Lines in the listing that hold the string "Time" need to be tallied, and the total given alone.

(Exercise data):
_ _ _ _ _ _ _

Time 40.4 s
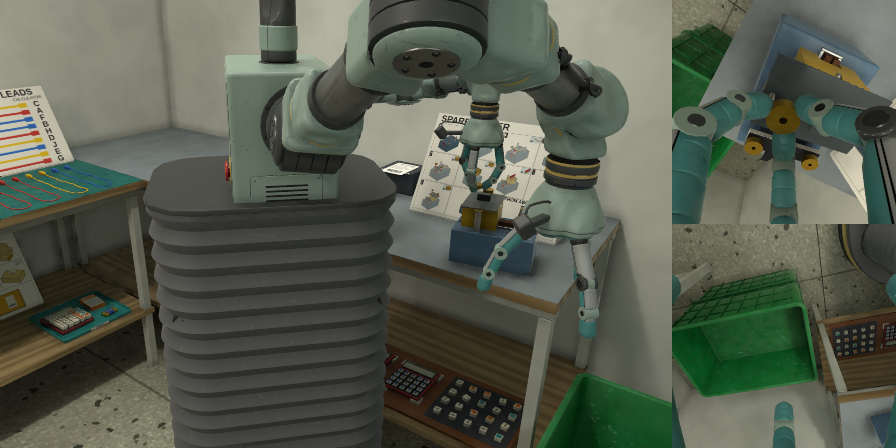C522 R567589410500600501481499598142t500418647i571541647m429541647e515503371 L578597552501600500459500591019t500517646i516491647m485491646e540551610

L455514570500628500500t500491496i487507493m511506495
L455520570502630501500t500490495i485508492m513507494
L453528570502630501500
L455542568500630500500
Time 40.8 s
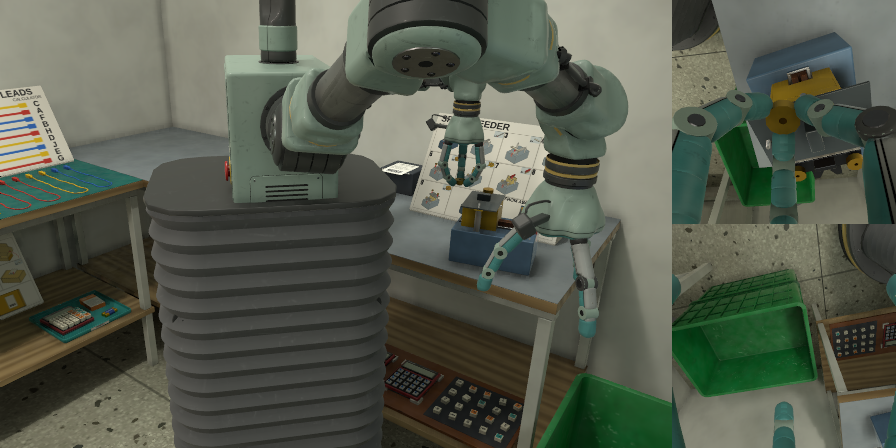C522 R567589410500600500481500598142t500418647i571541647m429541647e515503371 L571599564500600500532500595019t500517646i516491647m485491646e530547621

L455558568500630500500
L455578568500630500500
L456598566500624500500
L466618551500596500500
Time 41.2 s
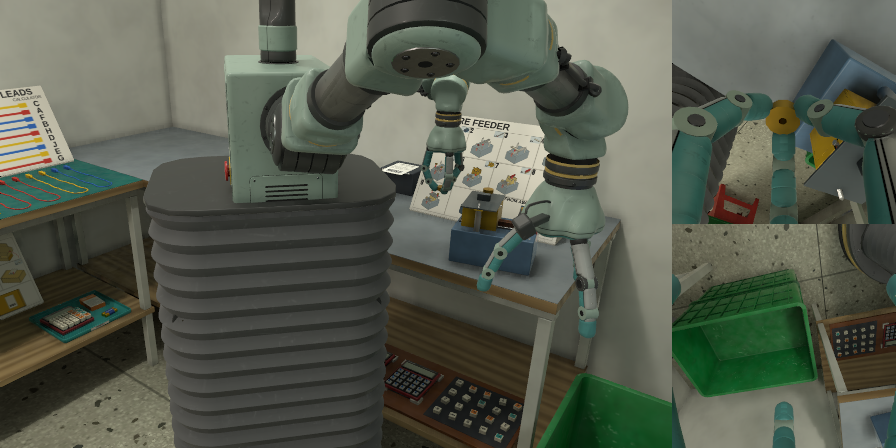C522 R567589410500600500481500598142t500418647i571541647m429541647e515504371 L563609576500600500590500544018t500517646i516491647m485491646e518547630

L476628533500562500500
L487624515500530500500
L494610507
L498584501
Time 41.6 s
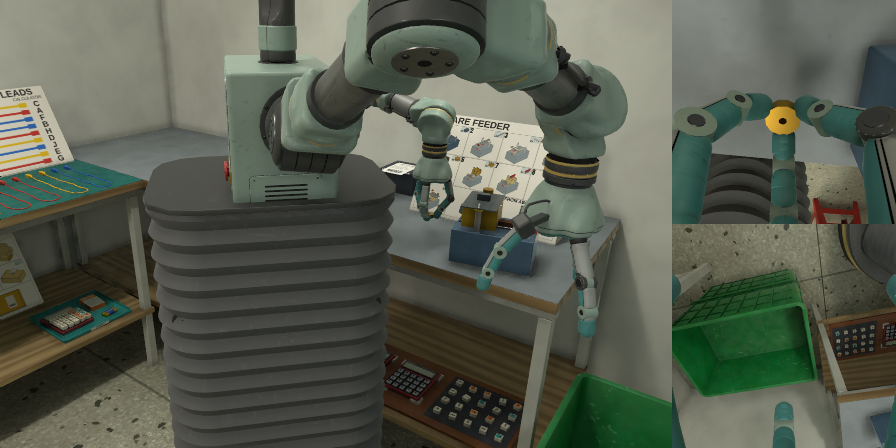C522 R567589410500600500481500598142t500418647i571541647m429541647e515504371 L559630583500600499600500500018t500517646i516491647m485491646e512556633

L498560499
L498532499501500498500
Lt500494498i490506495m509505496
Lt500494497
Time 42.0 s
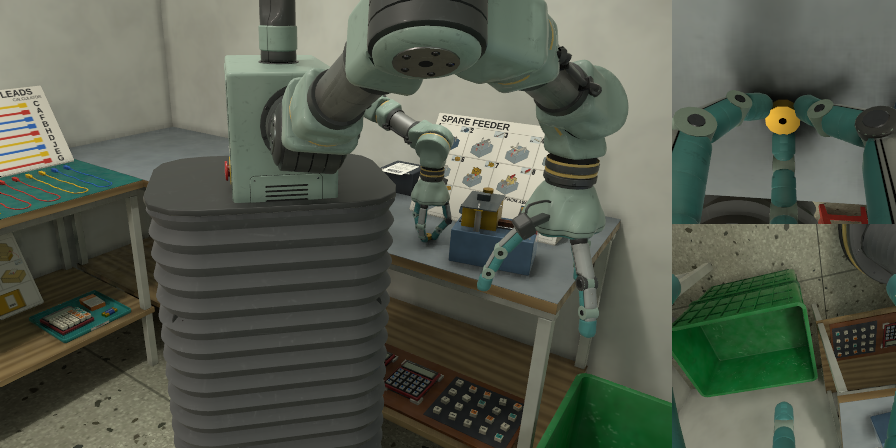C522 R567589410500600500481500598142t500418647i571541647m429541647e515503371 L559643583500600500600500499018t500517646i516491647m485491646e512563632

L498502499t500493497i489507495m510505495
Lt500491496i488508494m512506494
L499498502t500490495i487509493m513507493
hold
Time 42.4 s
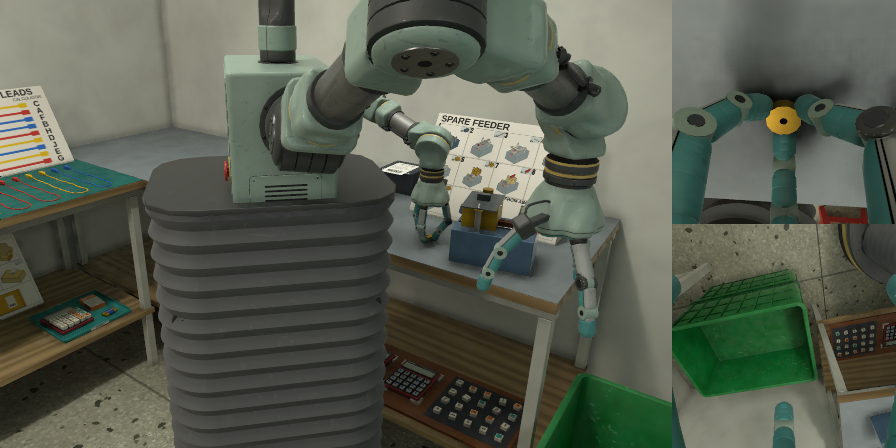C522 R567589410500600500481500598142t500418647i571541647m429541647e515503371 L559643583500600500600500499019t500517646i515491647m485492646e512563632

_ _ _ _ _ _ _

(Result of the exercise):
6